I would prefer that a language syntax is designed to be good for users, even if that means it presents problems for implementors. You have not argued that these issues indicate bad design from the point of view of an application programmer. If you think about languages that have been designed to be easy to parse, are these really languages that you would want to use? Ian Zimmerman wrote:
itz> All this taken together, I mean, _really_, is the lexical itz> structure of Haskell a botch, or what?
Jon> No. Innovative. All the problems described in this thread reflect Jon> unwarranted assumptions inherited in emacs. It's plainly possible Jon> to parse Haskell, and not hard either.
First, parsing of a complete program (eg. by a compiler) is quite different from parsing a buffer that is being edited by a human. The latter is hard, even for fairly well-specified languages. Irregularities only make it harder.
Second, this argument would be easier to accept if there in fact were an equally innovative tool capable of providing all the editing goodies Emacs normally does, for Haskell. But I don't know of one, even now, 10 years or so after Haskell's birth.
--brian

brian> If you think about languages that have been designed to be easy brian> to parse, are these really languages that you would want to brian> use?
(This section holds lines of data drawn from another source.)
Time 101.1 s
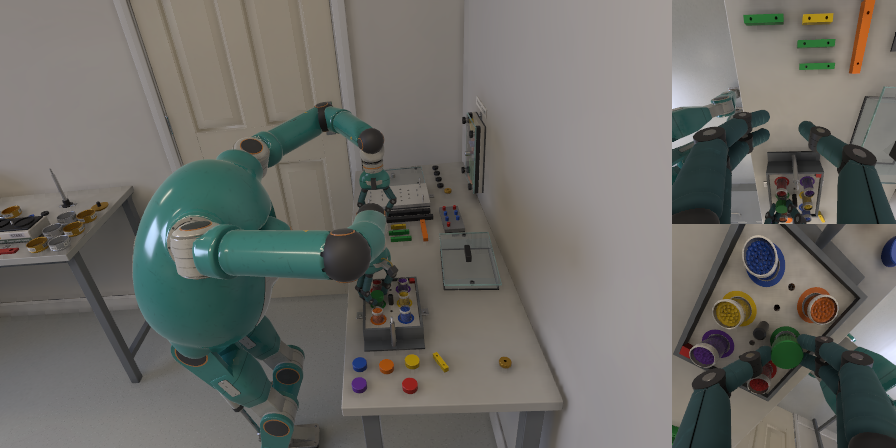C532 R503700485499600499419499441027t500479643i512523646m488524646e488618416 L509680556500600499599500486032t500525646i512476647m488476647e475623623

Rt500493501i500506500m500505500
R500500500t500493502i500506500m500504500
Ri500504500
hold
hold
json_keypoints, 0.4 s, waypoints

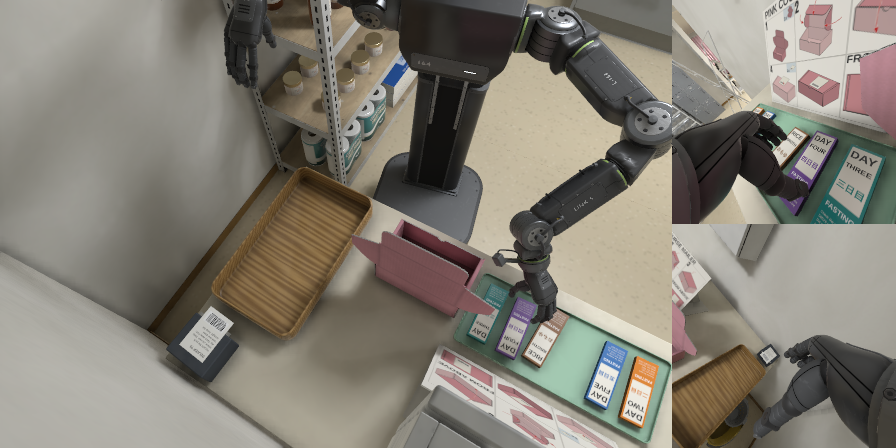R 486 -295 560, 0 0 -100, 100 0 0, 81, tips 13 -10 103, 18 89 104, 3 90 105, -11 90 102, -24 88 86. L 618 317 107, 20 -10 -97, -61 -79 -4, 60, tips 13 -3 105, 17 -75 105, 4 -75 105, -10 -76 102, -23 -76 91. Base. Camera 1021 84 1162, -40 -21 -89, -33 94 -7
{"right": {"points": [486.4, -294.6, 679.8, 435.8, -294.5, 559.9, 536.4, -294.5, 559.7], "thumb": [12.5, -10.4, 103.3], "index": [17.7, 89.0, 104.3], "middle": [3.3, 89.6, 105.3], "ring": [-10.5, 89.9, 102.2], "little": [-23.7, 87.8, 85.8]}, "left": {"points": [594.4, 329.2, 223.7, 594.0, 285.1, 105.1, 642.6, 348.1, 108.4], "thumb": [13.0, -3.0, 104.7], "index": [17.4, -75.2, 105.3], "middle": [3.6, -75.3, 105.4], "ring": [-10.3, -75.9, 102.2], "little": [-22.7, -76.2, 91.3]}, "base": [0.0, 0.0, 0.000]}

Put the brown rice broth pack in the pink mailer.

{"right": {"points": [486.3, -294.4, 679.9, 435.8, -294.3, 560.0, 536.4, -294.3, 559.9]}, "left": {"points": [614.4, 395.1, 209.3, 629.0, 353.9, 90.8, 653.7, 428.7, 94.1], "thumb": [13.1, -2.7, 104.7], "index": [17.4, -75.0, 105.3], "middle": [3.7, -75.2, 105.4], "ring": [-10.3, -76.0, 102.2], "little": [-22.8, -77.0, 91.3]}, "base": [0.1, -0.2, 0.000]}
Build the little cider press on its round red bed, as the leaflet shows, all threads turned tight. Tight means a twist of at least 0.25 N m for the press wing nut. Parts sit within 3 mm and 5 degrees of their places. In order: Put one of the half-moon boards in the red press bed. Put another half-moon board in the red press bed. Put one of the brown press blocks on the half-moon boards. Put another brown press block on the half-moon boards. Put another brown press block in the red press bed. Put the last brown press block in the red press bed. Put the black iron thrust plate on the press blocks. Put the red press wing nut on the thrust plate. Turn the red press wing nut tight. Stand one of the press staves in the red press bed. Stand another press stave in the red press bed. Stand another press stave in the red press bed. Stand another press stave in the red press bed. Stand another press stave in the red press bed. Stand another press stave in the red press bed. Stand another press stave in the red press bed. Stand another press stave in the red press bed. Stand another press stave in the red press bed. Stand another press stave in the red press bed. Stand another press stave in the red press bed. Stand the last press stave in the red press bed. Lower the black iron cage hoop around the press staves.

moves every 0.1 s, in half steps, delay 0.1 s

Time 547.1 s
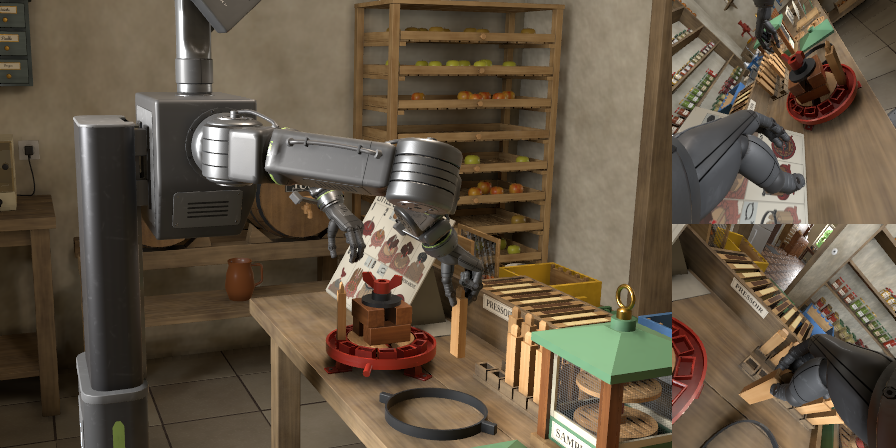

No, but for different (semantical) reasons. -- Ian Zimmerman, Oakland, California, U.S.A. GPG: 433BA087 9C0F 194F 203A 63F7 B1B8 6E5A 8CA3 27DB 433B A087 The world has taken on a thickness of vulgarity that raises a spiritual man's contempt to the violence of a passion. Baudelaire

What a nice place to flame... :) On Thu, Feb 07, 2002 at 01:47:16PM -0800, Ian Zimmerman wrote:
Second, this argument would be easier to accept if there in fact were an equally innovative tool capable of providing all the editing goodies Emacs normally does, for Haskell. But I don't know of one, even now, 10 years or so after Haskell's birth.
Well, vim, though maybe dumb, is often accounted as having better syntax highlighting (I had no chance to prove that, since dont use emacs). At least, the examples you provided caused no problem. Can you present the original problem with ' and ('s - I'd like to check how it does? There are quite simple parsing based on regexps (and some very common "shadowing" principles). You could look at their syntax file, and maybe port it to emacs. Max.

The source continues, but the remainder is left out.